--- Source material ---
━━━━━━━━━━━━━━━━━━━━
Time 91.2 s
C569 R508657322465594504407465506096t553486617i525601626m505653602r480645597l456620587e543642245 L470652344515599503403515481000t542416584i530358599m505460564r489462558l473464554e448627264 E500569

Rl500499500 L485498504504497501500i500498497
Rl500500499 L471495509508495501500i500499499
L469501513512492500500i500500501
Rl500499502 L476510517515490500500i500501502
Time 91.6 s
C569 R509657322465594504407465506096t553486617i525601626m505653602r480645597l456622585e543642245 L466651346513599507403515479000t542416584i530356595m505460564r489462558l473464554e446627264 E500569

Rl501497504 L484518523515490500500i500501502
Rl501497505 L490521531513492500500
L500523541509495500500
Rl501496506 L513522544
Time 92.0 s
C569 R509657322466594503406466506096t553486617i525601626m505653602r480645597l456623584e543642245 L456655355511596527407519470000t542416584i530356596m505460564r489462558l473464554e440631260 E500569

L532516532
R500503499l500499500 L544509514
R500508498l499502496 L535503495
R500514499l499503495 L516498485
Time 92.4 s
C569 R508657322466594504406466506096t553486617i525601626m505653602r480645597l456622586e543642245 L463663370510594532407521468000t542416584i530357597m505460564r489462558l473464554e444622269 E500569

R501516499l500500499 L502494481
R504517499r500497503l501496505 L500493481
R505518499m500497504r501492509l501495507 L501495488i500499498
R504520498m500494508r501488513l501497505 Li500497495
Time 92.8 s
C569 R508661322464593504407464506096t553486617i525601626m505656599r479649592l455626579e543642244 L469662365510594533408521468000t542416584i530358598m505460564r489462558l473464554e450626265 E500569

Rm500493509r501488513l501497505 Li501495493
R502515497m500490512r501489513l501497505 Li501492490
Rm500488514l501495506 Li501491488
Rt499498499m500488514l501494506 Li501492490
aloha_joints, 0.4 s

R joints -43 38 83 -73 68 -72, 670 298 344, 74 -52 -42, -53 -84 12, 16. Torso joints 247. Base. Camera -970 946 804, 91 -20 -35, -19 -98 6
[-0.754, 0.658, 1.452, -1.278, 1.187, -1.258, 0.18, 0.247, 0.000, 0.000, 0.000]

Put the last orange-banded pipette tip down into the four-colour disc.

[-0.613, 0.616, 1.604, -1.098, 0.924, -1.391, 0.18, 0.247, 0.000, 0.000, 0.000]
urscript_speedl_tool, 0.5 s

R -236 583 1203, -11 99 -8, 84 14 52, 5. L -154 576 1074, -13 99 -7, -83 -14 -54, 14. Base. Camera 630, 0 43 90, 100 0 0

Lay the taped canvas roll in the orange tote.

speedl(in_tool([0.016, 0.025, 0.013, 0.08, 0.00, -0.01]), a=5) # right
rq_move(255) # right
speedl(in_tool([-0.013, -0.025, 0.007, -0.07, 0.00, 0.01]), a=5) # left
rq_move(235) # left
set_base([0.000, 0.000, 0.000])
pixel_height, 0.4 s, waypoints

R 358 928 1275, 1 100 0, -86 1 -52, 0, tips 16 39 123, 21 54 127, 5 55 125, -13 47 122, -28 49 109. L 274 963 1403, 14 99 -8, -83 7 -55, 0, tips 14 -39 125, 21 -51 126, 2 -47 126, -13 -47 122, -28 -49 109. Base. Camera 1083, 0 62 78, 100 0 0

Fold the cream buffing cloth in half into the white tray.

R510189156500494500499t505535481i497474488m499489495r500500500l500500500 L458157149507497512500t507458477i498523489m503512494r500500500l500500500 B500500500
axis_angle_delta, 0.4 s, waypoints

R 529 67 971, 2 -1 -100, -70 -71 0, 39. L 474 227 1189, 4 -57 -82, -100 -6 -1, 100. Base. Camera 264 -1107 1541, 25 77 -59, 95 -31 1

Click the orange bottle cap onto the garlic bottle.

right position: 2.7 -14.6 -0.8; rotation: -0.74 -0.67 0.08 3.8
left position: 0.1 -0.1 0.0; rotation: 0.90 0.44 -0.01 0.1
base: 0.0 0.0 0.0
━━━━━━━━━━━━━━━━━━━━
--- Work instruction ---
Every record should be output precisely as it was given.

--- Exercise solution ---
Time 91.2 s
C569 R508657322465594504407465506096t553486617i525601626m505653602r480645597l456620587e543642245 L470652344515599503403515481000t542416584i530358599m505460564r489462558l473464554e448627264 E500569

Rl500499500 L485498504504497501500i500498497
Rl500500499 L471495509508495501500i500499499
L469501513512492500500i500500501
Rl500499502 L476510517515490500500i500501502
Time 91.6 s
C569 R509657322465594504407465506096t553486617i525601626m505653602r480645597l456622585e543642245 L466651346513599507403515479000t542416584i530356595m505460564r489462558l473464554e446627264 E500569

Rl501497504 L484518523515490500500i500501502
Rl501497505 L490521531513492500500
L500523541509495500500
Rl501496506 L513522544
Time 92.0 s
C569 R509657322466594503406466506096t553486617i525601626m505653602r480645597l456623584e543642245 L456655355511596527407519470000t542416584i530356596m505460564r489462558l473464554e440631260 E500569

L532516532
R500503499l500499500 L544509514
R500508498l499502496 L535503495
R500514499l499503495 L516498485
Time 92.4 s
C569 R508657322466594504406466506096t553486617i525601626m505653602r480645597l456622586e543642245 L463663370510594532407521468000t542416584i530357597m505460564r489462558l473464554e444622269 E500569

R501516499l500500499 L502494481
R504517499r500497503l501496505 L500493481
R505518499m500497504r501492509l501495507 L501495488i500499498
R504520498m500494508r501488513l501497505 Li500497495
Time 92.8 s
C569 R508661322464593504407464506096t553486617i525601626m505656599r479649592l455626579e543642244 L469662365510594533408521468000t542416584i530358598m505460564r489462558l473464554e450626265 E500569

Rm500493509r501488513l501497505 Li501495493
R502515497m500490512r501489513l501497505 Li501492490
Rm500488514l501495506 Li501491488
Rt499498499m500488514l501494506 Li501492490
aloha_joints, 0.4 s

R joints -43 38 83 -73 68 -72, 670 298 344, 74 -52 -42, -53 -84 12, 16. Torso joints 247. Base. Camera -970 946 804, 91 -20 -35, -19 -98 6
[-0.754, 0.658, 1.452, -1.278, 1.187, -1.258, 0.18, 0.247, 0.000, 0.000, 0.000]

Put the last orange-banded pipette tip down into the four-colour disc.

[-0.613, 0.616, 1.604, -1.098, 0.924, -1.391, 0.18, 0.247, 0.000, 0.000, 0.000]
urscript_speedl_tool, 0.5 s

R -236 583 1203, -11 99 -8, 84 14 52, 5. L -154 576 1074, -13 99 -7, -83 -14 -54, 14. Base. Camera 630, 0 43 90, 100 0 0

Lay the taped canvas roll in the orange tote.

speedl(in_tool([0.016, 0.025, 0.013, 0.08, 0.00, -0.01]), a=5) # right
rq_move(255) # right
speedl(in_tool([-0.013, -0.025, 0.007, -0.07, 0.00, 0.01]), a=5) # left
rq_move(235) # left
set_base([0.000, 0.000, 0.000])
pixel_height, 0.4 s, waypoints

R 358 928 1275, 1 100 0, -86 1 -52, 0, tips 16 39 123, 21 54 127, 5 55 125, -13 47 122, -28 49 109. L 274 963 1403, 14 99 -8, -83 7 -55, 0, tips 14 -39 125, 21 -51 126, 2 -47 126, -13 -47 122, -28 -49 109. Base. Camera 1083, 0 62 78, 100 0 0

Fold the cream buffing cloth in half into the white tray.

R510189156500494500499t505535481i497474488m499489495r500500500l500500500 L458157149507497512500t507458477i498523489m503512494r500500500l500500500 B500500500
axis_angle_delta, 0.4 s, waypoints

R 529 67 971, 2 -1 -100, -70 -71 0, 39. L 474 227 1189, 4 -57 -82, -100 -6 -1, 100. Base. Camera 264 -1107 1541, 25 77 -59, 95 -31 1

Click the orange bottle cap onto the garlic bottle.

right position: 2.7 -14.6 -0.8; rotation: -0.74 -0.67 0.08 3.8
left position: 0.1 -0.1 0.0; rotation: 0.90 0.44 -0.01 0.1
base: 0.0 0.0 0.0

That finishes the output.